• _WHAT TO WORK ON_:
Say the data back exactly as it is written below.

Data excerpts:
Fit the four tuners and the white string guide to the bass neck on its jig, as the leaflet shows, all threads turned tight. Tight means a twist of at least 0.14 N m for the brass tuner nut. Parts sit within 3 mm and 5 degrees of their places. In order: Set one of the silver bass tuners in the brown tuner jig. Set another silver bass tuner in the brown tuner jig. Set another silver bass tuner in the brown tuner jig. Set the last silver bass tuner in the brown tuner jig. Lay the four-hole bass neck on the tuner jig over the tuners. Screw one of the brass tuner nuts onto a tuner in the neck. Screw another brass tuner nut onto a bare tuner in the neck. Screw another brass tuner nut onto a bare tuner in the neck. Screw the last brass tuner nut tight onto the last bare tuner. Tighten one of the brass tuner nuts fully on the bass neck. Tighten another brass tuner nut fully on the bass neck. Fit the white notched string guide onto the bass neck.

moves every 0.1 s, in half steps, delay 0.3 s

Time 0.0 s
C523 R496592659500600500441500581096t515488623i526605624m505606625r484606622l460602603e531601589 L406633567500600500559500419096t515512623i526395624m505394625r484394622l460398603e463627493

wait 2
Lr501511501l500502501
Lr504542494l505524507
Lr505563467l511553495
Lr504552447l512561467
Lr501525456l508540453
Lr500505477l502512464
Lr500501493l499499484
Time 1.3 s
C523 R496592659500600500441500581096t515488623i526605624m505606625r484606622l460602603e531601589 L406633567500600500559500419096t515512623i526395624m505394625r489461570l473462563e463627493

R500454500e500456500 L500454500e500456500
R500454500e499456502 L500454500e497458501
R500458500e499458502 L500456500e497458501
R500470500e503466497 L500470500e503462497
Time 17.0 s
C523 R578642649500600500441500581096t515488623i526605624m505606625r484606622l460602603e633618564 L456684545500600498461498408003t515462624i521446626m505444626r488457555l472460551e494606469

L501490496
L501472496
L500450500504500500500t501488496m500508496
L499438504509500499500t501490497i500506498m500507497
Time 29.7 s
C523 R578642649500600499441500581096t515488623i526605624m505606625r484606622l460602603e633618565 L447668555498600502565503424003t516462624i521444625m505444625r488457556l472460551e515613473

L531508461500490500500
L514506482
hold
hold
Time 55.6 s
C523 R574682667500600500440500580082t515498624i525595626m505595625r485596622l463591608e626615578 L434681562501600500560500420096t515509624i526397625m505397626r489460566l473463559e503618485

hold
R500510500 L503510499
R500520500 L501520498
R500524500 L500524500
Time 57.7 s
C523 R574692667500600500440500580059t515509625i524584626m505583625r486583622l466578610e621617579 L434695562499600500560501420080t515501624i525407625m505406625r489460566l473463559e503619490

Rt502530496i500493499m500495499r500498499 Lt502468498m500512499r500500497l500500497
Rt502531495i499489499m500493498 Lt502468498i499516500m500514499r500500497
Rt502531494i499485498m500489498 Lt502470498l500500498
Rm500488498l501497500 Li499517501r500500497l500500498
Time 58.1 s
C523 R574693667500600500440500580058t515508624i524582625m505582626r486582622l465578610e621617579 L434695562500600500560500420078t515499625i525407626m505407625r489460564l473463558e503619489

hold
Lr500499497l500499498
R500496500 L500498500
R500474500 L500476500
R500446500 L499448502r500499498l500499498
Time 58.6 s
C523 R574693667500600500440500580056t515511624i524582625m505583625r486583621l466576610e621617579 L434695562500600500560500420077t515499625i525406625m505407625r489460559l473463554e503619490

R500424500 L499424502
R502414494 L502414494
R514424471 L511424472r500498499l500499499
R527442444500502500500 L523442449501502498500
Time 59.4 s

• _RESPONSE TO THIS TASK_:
Fit the four tuners and the white string guide to the bass neck on its jig, as the leaflet shows, all threads turned tight. Tight means a twist of at least 0.14 N m for the brass tuner nut. Parts sit within 3 mm and 5 degrees of their places. In order: Set one of the silver bass tuners in the brown tuner jig. Set another silver bass tuner in the brown tuner jig. Set another silver bass tuner in the brown tuner jig. Set the last silver bass tuner in the brown tuner jig. Lay the four-hole bass neck on the tuner jig over the tuners. Screw one of the brass tuner nuts onto a tuner in the neck. Screw another brass tuner nut onto a bare tuner in the neck. Screw another brass tuner nut onto a bare tuner in the neck. Screw the last brass tuner nut tight onto the last bare tuner. Tighten one of the brass tuner nuts fully on the bass neck. Tighten another brass tuner nut fully on the bass neck. Fit the white notched string guide onto the bass neck.

moves every 0.1 s, in half steps, delay 0.3 s

Time 0.0 s
C523 R496592659500600500441500581096t515488623i526605624m505606625r484606622l460602603e531601589 L406633567500600500559500419096t515512623i526395624m505394625r484394622l460398603e463627493

wait 2
Lr501511501l500502501
Lr504542494l505524507
Lr505563467l511553495
Lr504552447l512561467
Lr501525456l508540453
Lr500505477l502512464
Lr500501493l499499484
Time 1.3 s
C523 R496592659500600500441500581096t515488623i526605624m505606625r484606622l460602603e531601589 L406633567500600500559500419096t515512623i526395624m505394625r489461570l473462563e463627493

R500454500e500456500 L500454500e500456500
R500454500e499456502 L500454500e497458501
R500458500e499458502 L500456500e497458501
R500470500e503466497 L500470500e503462497
Time 17.0 s
C523 R578642649500600500441500581096t515488623i526605624m505606625r484606622l460602603e633618564 L456684545500600498461498408003t515462624i521446626m505444626r488457555l472460551e494606469

L501490496
L501472496
L500450500504500500500t501488496m500508496
L499438504509500499500t501490497i500506498m500507497
Time 29.7 s
C523 R578642649500600499441500581096t515488623i526605624m505606625r484606622l460602603e633618565 L447668555498600502565503424003t516462624i521444625m505444625r488457556l472460551e515613473

L531508461500490500500
L514506482
hold
hold
Time 55.6 s
C523 R574682667500600500440500580082t515498624i525595626m505595625r485596622l463591608e626615578 L434681562501600500560500420096t515509624i526397625m505397626r489460566l473463559e503618485

hold
R500510500 L503510499
R500520500 L501520498
R500524500 L500524500
Time 57.7 s
C523 R574692667500600500440500580059t515509625i524584626m505583625r486583622l466578610e621617579 L434695562499600500560501420080t515501624i525407625m505406625r489460566l473463559e503619490

Rt502530496i500493499m500495499r500498499 Lt502468498m500512499r500500497l500500497
Rt502531495i499489499m500493498 Lt502468498i499516500m500514499r500500497
Rt502531494i499485498m500489498 Lt502470498l500500498
Rm500488498l501497500 Li499517501r500500497l500500498
Time 58.1 s
C523 R574693667500600500440500580058t515508624i524582625m505582626r486582622l465578610e621617579 L434695562500600500560500420078t515499625i525407626m505407625r489460564l473463558e503619489

hold
Lr500499497l500499498
R500496500 L500498500
R500474500 L500476500
R500446500 L499448502r500499498l500499498
Time 58.6 s
C523 R574693667500600500440500580056t515511624i524582625m505583625r486583621l466576610e621617579 L434695562500600500560500420077t515499625i525406625m505407625r489460559l473463554e503619490

R500424500 L499424502
R502414494 L502414494
R514424471 L511424472r500498499l500499499
R527442444500502500500 L523442449501502498500
Time 59.4 s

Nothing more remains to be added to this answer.